Внизу в проломе бились зелоты, оставалось их совсем немного, и дрались они, поглядывая вверх.

Я не пошёл.

* * *

К утру всё кончилось, и мы спустились в город.

Улицы были не пустые, и это оказалось хуже, чем если бы вымерли. Ходили чужие, брали что осталось, переговаривались буднично, как на базаре. Женщина сидела на пороге и перебирала обгорелые доски, одну за другой, складывала обратно тем же порядком, а после начинала сначала. Собака волокла что-то через площадь и оглядывалась. Пахло гарью, и поверх стоял медный дух, ни с чем не сравнимый и потом неделями не выветривающийся из платья.

Пекаря я нашёл у его лавки на углу. Двадцать лет я брал у него хлеб, и все эти годы он кричал мне в спину одно и то же — «горячий, бери, потом не будет», — и голос имел такой, что покрывал весь ряд. Он лежал у порога, и в кулаке была лепёшка, целая, не смятая. Первую, стало быть, успел вынести — и воротился за второй.

— Сколько? — спросил я.

— Тысячи, — сказал Гершон. — Считать будут после и посчитают неверно.

От Храма уцелела одна стена, западная, и стояла она себе, будто ничего не случилось. Камень у основания был ещё тёплый. Я присел, поднял с земли обломок с ноготь величиной, обкатал в пальцах и не бросил.

Гершон поглядел на мою руку и промолчал.

Ушли мы в ту же ночь, дорогой на Яффу, и до самого рассвета не сказали друг другу ни слова, а я всё время перекатывал обломок в кармане — рукам надо было чем-то заняться, а больше нечем.

Падение Рима

Симеон. 476 год. Рим.

Рим в тот вечер был медный и красный, как монета, которую бросили на стол и забыли поднять, и с Капитолия это было видно всё разом.

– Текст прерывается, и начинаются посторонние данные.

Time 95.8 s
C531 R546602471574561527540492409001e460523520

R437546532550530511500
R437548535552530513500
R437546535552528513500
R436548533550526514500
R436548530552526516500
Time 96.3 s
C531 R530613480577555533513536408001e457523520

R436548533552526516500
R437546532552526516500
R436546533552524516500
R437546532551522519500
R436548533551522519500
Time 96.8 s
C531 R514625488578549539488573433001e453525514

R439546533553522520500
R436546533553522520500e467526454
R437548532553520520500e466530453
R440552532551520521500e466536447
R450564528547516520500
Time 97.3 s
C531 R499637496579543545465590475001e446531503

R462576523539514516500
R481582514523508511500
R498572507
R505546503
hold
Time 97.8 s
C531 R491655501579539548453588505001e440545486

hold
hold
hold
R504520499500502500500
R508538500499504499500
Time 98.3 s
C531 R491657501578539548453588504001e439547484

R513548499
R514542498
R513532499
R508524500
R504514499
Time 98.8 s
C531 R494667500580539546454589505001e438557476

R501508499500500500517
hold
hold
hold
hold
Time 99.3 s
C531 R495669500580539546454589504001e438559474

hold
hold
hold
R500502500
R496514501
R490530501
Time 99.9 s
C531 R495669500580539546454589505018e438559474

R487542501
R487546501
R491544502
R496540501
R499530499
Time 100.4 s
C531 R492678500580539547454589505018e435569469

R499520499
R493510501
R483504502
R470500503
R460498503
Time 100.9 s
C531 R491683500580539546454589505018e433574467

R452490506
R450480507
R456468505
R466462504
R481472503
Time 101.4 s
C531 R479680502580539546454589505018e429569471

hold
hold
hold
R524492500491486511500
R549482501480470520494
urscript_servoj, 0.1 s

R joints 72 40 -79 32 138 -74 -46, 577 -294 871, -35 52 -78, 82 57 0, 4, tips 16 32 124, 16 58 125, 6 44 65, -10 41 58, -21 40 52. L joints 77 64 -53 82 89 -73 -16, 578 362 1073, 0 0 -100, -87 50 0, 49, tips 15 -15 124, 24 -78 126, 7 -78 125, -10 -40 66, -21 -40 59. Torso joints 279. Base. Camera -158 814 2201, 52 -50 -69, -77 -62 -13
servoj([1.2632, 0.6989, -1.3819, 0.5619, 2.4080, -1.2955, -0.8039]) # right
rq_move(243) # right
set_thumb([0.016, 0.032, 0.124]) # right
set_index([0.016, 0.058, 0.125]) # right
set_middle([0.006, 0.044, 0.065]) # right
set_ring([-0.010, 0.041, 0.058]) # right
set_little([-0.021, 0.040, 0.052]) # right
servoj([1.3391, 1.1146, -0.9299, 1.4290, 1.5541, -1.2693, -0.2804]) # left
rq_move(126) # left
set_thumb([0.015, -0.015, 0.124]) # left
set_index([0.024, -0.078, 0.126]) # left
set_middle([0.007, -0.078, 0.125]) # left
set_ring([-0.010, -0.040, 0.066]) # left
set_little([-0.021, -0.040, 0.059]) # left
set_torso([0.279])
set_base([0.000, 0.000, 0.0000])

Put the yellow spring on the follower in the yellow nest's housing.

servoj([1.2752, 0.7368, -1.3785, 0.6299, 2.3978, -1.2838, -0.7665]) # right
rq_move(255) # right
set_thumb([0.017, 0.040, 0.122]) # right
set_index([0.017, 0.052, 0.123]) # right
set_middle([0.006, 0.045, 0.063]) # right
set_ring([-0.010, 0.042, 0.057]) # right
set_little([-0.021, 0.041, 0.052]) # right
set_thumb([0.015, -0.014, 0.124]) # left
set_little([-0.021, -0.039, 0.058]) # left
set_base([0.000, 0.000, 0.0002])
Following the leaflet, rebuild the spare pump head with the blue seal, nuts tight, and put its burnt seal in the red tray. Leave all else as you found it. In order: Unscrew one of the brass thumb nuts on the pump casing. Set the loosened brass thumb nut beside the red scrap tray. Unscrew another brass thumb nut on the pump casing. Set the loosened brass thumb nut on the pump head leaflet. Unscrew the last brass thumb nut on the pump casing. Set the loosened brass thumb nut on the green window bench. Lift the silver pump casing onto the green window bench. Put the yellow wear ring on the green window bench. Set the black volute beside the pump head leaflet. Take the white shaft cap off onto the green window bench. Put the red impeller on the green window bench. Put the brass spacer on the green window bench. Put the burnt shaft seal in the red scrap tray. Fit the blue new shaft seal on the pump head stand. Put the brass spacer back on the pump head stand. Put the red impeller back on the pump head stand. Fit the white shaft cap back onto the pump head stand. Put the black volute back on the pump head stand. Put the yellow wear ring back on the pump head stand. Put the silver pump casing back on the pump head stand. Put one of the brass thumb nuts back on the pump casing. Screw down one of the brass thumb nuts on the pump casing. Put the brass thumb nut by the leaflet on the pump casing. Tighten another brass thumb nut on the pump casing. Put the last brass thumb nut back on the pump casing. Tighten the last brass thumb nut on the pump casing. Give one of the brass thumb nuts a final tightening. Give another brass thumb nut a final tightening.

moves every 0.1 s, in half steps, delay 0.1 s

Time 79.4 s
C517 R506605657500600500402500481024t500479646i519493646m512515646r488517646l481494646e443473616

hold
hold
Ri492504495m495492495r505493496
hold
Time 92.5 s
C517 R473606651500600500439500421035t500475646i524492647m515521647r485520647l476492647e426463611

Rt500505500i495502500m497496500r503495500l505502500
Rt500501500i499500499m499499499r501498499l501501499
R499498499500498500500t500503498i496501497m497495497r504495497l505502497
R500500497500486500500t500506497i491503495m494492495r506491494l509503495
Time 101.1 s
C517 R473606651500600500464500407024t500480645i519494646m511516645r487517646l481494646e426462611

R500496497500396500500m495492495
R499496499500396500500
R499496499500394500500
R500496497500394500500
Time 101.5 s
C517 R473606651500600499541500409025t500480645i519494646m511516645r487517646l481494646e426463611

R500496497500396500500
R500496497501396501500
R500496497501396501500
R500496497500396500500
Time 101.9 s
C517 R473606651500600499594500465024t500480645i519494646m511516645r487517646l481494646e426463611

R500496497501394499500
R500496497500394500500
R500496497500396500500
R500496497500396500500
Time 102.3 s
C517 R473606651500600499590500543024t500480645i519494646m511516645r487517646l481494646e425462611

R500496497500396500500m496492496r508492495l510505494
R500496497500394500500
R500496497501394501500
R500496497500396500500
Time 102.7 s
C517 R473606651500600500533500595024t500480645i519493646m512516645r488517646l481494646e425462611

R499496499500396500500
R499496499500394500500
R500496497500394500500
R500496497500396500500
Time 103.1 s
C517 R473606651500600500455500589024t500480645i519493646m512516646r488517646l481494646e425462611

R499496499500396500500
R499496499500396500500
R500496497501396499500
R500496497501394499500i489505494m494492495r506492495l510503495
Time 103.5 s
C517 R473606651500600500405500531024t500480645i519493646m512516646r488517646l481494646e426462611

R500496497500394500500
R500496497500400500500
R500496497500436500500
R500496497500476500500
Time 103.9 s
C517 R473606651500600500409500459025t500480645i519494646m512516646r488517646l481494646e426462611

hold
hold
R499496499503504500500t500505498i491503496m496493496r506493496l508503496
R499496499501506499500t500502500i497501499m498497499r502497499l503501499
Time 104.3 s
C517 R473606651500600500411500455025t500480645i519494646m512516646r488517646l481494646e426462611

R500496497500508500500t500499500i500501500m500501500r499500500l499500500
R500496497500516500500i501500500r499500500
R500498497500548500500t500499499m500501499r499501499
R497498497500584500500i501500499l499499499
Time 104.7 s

Колизей отбрасывал тень через весь Форум, акведуки уходили к горизонту тонкими нитями, мрамор розовел. Тысяча лет камня, воды и податей. Вечное, если смотреть с холма и не оборачиваться.

А обернуться было куда. У ворот стояли скирры, и через несколько дней мальчик, не доживший до шестнадцати, отдаст им корону.

Полагалось бы ощутить что-нибудь. Пять веков я прожил под этой империей, говорил на её языке, ходил по её дорогам и мылся в её банях, хороших, о которых одних, пожалуй, и жалел всерьёз. А стоял и не чувствовал ничего, кроме ветра с Тибра, а ветер отдавал илом и рыбой.

Внизу тем временем шла обычная жизнь. У подножия холма продавали уголь, и торговка бранилась с носильщиком из-за просыпанной корзины, и ругань была та же, что и при Траяне, слово в слово. Мальчишки гоняли собаку между колоннами. У храма писец с доской на коленях выводил кому-то прошение, уже, надо думать, никуда не годное, но писал и брал за работу вперёд.

* * *

Гершон прислал голубя, и тот прилетел мокрый, потрёпанный и злой, будто весь путь из Палестины шёл против ветра.

«Симеон. Рим падает. Что дальше?»

Ответил я на обороте того же пергамента, чистый стоил дорого, а привычка беречь на письме сидела во мне уже тогда, задолго до Миши. Дальше хаос, писал я, варвары управлять не умеют, растащат на куски и передерутся, лет триста тёмных, переживём.

Голубь вернулся через две недели: «Триста лет — долго. Справимся ли?»

Отвечать я не стал. Голубь просидел на подоконнике три дня, дожидаясь пергамента, и улетел ни с чем.

* * *

Последнего императора звали Ромул Августул. Ромул — как основатель города. Августул — маленький Август, уменьшительное от великого имени. В одно прозвище уместилось всё — ребёнок на взрослом стуле, и ноги не достают до пола.